With no games left on the schedule, the Redskins go into the offseason with their task laid out before them: build a winner for 2014. Retaining most of the NFC East Championship roster was not the answer, so clearly the team needs to focus its efforts with new blood and new health at key positions. The Redskins will be without a first round pick for the final piece of the trade that landed Robert Griffin III, but should draw near the top of each round of the 2014 NFL Draft. With a number of large contracts coming off the books, the Redskins will have a lot of holes but also plenty of money to take care of those needs. There will be a youthful core carried into next season, but expect to see some new faces in burgundy and gold in 2014.

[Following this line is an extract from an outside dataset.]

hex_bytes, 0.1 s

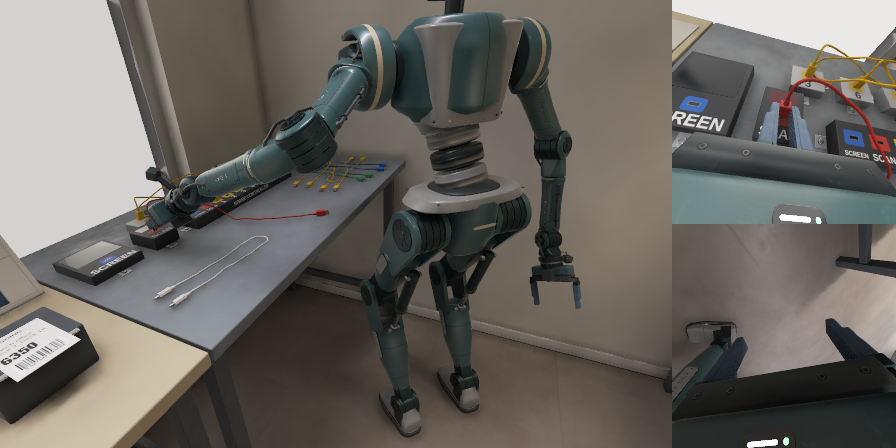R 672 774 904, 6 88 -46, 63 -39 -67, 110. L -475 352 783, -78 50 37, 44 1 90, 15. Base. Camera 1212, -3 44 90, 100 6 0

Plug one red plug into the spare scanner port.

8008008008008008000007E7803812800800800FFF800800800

There isn't a whole lot to be said about a loss like this. The scoreboard and box score speak for themselves.

Ultimately, Sunday's loss to the Giants was a reflection on the 2013 season as a whole: glimmers of hope mixed with critical errors, lack of execution and missed opportunities.

The Redskins secured their first 3-13 season since 1994, and ride a tide of negative momentum to an eight-game losing streak to end the season.

There are no excuses to be made and there is no silver lining, other than to know that the next time the Washington Redskinss step onto the field, they will be 0-0 with all of the opportunity in the world.

This is a talented roster that needs some help, playing in a weak NFC East. Never mind that the Redskins finished 0-6 in division play; all four teams have major moves to make this offseason.